Richard Yang, a UX designer at Sony, shares his path from a guy with zero experience in design to a respected professional with a high paying job.  Much like with any professional, in the past, present or future, it wasn’t an overnight success, but an inhuman amount of work and dedication, with plenty of failure.

Here are some examples.  Working on the mobile app:

Nonetheless, at around 4 to 6 hours per day, it took me the rest of the remaining internship to create my first iteration of Joinmi.

Creating a portfolio, preparing for the job:

Powered by a concoction of coffee, insomnia, and passion(?) I chose to forgo 48 hours of sleep and put together a portfolio from scratch.

Oh, the waiting …

After waiting nervously for a few weeks, the stars aligned and I somehow landed 9 design interviews. Spurred on with a newfound confidence, I decided to skip my classes, drop my extracurriculars, and dedicate every waking moment on interview preparations.

Here is a big part of what it takes to become good in anything:

Another thing I did that was very helpful was paying special attention to every single piece of user interface I interacted with on a daily basis. I focused on questioning their design decisions, and thinking of potential ways to improve the gaps in user experience.

Without exaggeration, I read during class (when I bothered going), while eating, on the toilet, and in bed until 2AM every night. I tried to absorb as much as humanly possible to increase my chances.

The rejection is always in the air:

Of course, I was immediately rejected from most companies once they found out I had 3 weeks of design experience.

And then more work:

I spent the next few months continuing my hell-like grind, just reading and designing even in my sleep (which I rarely got).

By then you’d usually figure out what passion is and where it is coming from:

I lived my entire life without understanding what it meant to be passionate. I had always assumed that passion was some inherently magical fuel that successful people were just born with.

[…]

After being immersed in design for a little while, I found out that I had been wrong all this time. Passion must be discovered. Passion is when you give up sleep, skip meals, and ignore your friends — just to fit a few more design hours into the day.

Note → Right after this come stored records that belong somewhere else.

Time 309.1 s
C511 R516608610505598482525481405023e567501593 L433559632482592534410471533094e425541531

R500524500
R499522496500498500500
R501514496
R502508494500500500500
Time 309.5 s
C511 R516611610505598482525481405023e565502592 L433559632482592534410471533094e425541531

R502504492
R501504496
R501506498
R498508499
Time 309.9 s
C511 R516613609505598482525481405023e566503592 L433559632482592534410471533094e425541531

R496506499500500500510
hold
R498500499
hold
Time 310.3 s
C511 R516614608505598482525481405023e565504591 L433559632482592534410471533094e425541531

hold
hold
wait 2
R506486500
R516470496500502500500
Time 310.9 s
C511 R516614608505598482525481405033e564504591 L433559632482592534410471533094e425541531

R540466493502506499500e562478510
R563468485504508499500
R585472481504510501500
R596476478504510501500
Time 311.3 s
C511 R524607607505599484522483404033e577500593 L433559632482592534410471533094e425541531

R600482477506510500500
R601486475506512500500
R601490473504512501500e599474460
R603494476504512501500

There were more nights than I could count, where I’d think of an idea, open up Sketch, and then within a blink of an eye hear my 8:00AM alarm ringing.

If you have passion for something, here’s how your schedule will probably look for the first few months or years:

I gave myself a pretty harsh schedule to adhere to. This is not sustainable nor healthy. Do not do this:

  • Read 10 articles a day
  • Create at least 1 new user interface screen a day
  • Go to 1 hackathon every weekend
  • Work at least 10 hours each day
  • Take on every possible design opportunity available

This reminds me a lot of the time I was learning programming and system administration. This still happens today, but mostly on a month basis, not daily.

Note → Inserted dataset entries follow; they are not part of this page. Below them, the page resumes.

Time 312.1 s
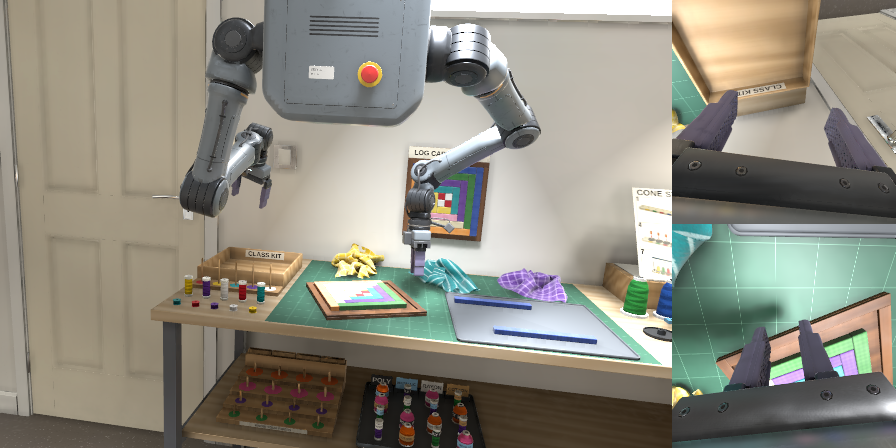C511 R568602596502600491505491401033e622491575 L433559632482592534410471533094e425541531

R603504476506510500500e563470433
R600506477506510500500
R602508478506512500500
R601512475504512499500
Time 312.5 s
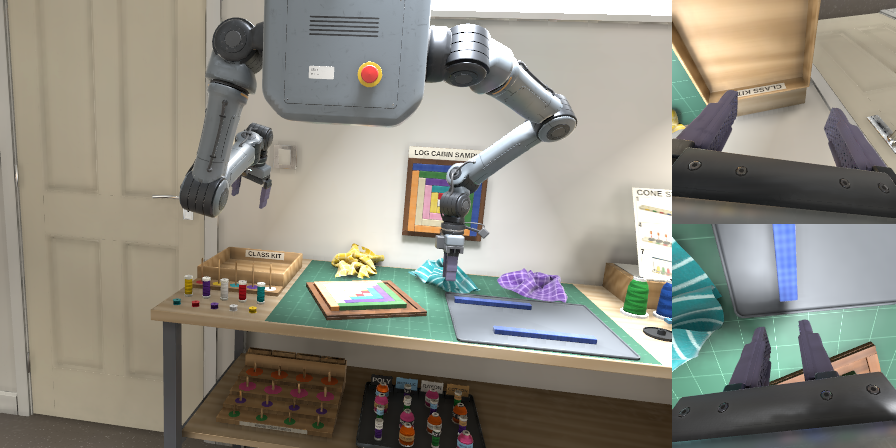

Then there was more rejection:

My interview process was not smooth sailing. Out of the 100 applications I sent out, I was met with almost all rejections. One thing I did that helped motivate me was print out all the rejections I got and nail them to a wall as a reminder to work harder.

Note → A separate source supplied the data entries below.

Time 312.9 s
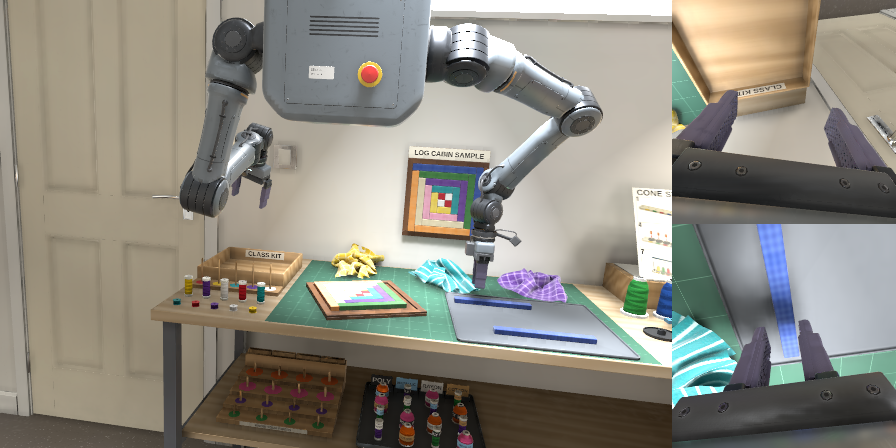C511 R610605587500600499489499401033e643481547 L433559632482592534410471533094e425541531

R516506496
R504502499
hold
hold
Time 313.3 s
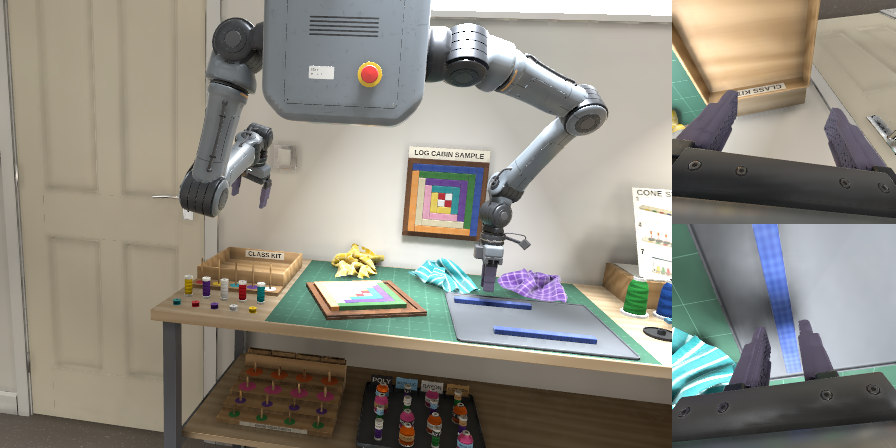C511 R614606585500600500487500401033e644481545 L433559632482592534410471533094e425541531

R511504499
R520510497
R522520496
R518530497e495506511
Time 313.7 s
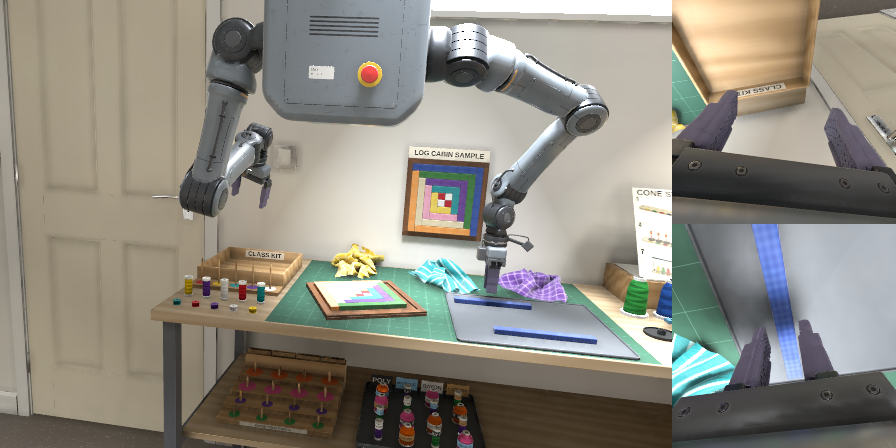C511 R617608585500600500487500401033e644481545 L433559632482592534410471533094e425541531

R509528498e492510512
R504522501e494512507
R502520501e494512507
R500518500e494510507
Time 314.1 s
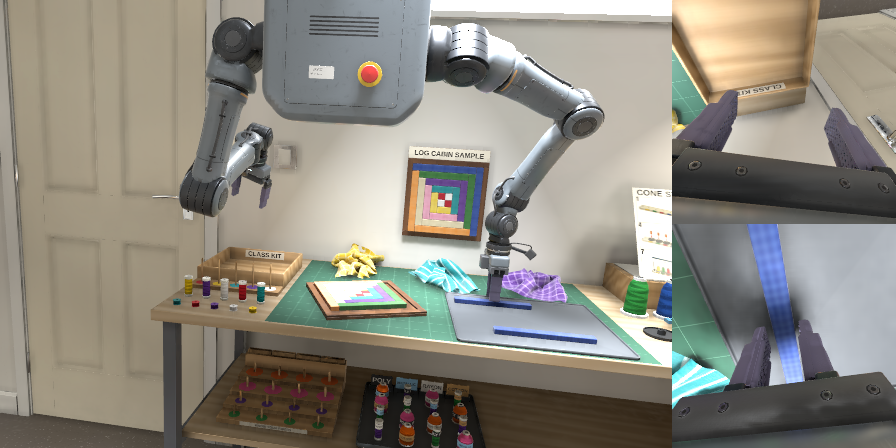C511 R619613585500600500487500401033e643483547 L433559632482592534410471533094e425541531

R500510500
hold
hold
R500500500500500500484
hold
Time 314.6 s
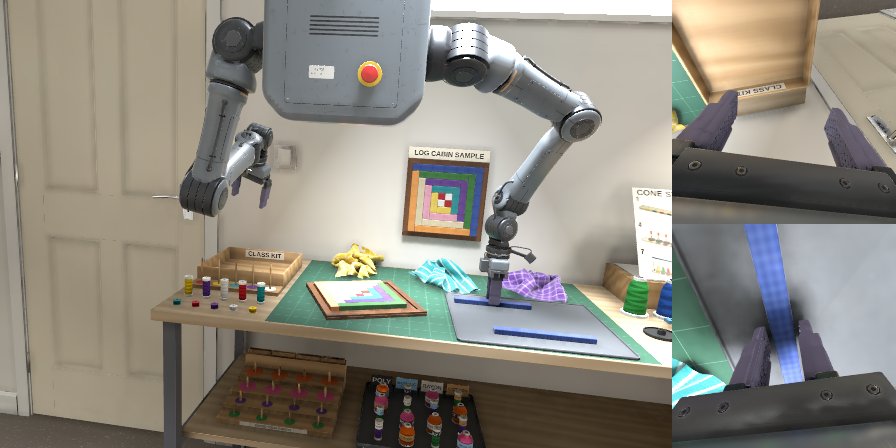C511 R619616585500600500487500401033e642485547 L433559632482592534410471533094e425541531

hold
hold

And then, with more work and a bit of luck, things are starting to turn your way:

Eventually — after several interviews every week — I got an offer from a top tier Toronto startup for 85k base salary + stock options.

I was ecstatic. It was like a mountain had been lifted off my shoulders.

A quick summary:

The moral of this story is, try and go above and beyond intern-level tasks. Take an important role in high profile projects during your internships. And have at least one solid offer in your back pocket before discussing transitioning to a full time role.

If you’re just transitioning into design or any other field don’t have the mentality that “this is pretty good for the “x” amount of time I spent learning,” instead you should be comparing yourself to the top people in your field around your age.

I’ve done something very similar myself.  I saw other people do that too.  But I wish more people had passion for what they are doing in life.  The world would be a better place.